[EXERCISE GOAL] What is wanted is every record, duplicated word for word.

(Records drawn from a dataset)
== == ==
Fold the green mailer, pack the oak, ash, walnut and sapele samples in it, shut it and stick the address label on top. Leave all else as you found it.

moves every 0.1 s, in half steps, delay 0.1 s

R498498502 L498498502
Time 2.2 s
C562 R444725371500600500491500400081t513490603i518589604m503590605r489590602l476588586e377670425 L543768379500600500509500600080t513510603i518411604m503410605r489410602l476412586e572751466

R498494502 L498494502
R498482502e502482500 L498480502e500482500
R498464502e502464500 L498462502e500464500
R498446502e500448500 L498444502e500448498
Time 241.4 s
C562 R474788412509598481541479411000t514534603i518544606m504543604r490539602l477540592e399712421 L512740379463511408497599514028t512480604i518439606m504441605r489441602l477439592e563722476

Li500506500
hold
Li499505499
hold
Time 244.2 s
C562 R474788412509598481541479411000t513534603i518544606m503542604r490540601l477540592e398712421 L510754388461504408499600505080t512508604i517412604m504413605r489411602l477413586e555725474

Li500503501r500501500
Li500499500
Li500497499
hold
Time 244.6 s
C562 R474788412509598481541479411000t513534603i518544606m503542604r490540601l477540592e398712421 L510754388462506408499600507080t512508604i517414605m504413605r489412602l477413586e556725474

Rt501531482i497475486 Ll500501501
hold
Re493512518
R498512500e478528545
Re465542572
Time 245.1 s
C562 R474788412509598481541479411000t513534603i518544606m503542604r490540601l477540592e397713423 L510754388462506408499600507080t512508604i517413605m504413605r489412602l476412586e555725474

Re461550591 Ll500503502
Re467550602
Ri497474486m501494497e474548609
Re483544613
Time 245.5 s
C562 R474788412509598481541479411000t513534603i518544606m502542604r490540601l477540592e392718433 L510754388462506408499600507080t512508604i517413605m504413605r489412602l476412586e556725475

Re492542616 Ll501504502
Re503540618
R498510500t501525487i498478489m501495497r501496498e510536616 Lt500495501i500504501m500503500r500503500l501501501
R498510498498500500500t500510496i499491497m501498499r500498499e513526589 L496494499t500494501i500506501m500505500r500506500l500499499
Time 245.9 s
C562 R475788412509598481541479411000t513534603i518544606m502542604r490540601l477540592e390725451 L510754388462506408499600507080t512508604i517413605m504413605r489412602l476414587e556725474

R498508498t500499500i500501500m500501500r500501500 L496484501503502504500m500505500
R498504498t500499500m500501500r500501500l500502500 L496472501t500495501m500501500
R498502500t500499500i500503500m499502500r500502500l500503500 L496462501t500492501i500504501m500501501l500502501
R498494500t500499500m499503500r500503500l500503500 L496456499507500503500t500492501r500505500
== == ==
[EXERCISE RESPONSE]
Fold the green mailer, pack the oak, ash, walnut and sapele samples in it, shut it and stick the address label on top. Leave all else as you found it.

moves every 0.1 s, in half steps, delay 0.1 s

R498498502 L498498502
Time 2.2 s
C562 R444725371500600500491500400081t513490603i518589604m503590605r489590602l476588586e377670425 L543768379500600500509500600080t513510603i518411604m503410605r489410602l476412586e572751466

R498494502 L498494502
R498482502e502482500 L498480502e500482500
R498464502e502464500 L498462502e500464500
R498446502e500448500 L498444502e500448498
Time 241.4 s
C562 R474788412509598481541479411000t514534603i518544606m504543604r490539602l477540592e399712421 L512740379463511408497599514028t512480604i518439606m504441605r489441602l477439592e563722476

Li500506500
hold
Li499505499
hold
Time 244.2 s
C562 R474788412509598481541479411000t513534603i518544606m503542604r490540601l477540592e398712421 L510754388461504408499600505080t512508604i517412604m504413605r489411602l477413586e555725474

Li500503501r500501500
Li500499500
Li500497499
hold
Time 244.6 s
C562 R474788412509598481541479411000t513534603i518544606m503542604r490540601l477540592e398712421 L510754388462506408499600507080t512508604i517414605m504413605r489412602l477413586e556725474

Rt501531482i497475486 Ll500501501
hold
Re493512518
R498512500e478528545
Re465542572
Time 245.1 s
C562 R474788412509598481541479411000t513534603i518544606m503542604r490540601l477540592e397713423 L510754388462506408499600507080t512508604i517413605m504413605r489412602l476412586e555725474

Re461550591 Ll500503502
Re467550602
Ri497474486m501494497e474548609
Re483544613
Time 245.5 s
C562 R474788412509598481541479411000t513534603i518544606m502542604r490540601l477540592e392718433 L510754388462506408499600507080t512508604i517413605m504413605r489412602l476412586e556725475

Re492542616 Ll501504502
Re503540618
R498510500t501525487i498478489m501495497r501496498e510536616 Lt500495501i500504501m500503500r500503500l501501501
R498510498498500500500t500510496i499491497m501498499r500498499e513526589 L496494499t500494501i500506501m500505500r500506500l500499499
Time 245.9 s
C562 R475788412509598481541479411000t513534603i518544606m502542604r490540601l477540592e390725451 L510754388462506408499600507080t512508604i517413605m504413605r489412602l476414587e556725474

R498508498t500499500i500501500m500501500r500501500 L496484501503502504500m500505500
R498504498t500499500m500501500r500501500l500502500 L496472501t500495501m500501500
R498502500t500499500i500503500m499502500r500502500l500503500 L496462501t500492501i500504501m500501501l500502501
R498494500t500499500m499503500r500503500l500503500 L496456499507500503500t500492501r500505500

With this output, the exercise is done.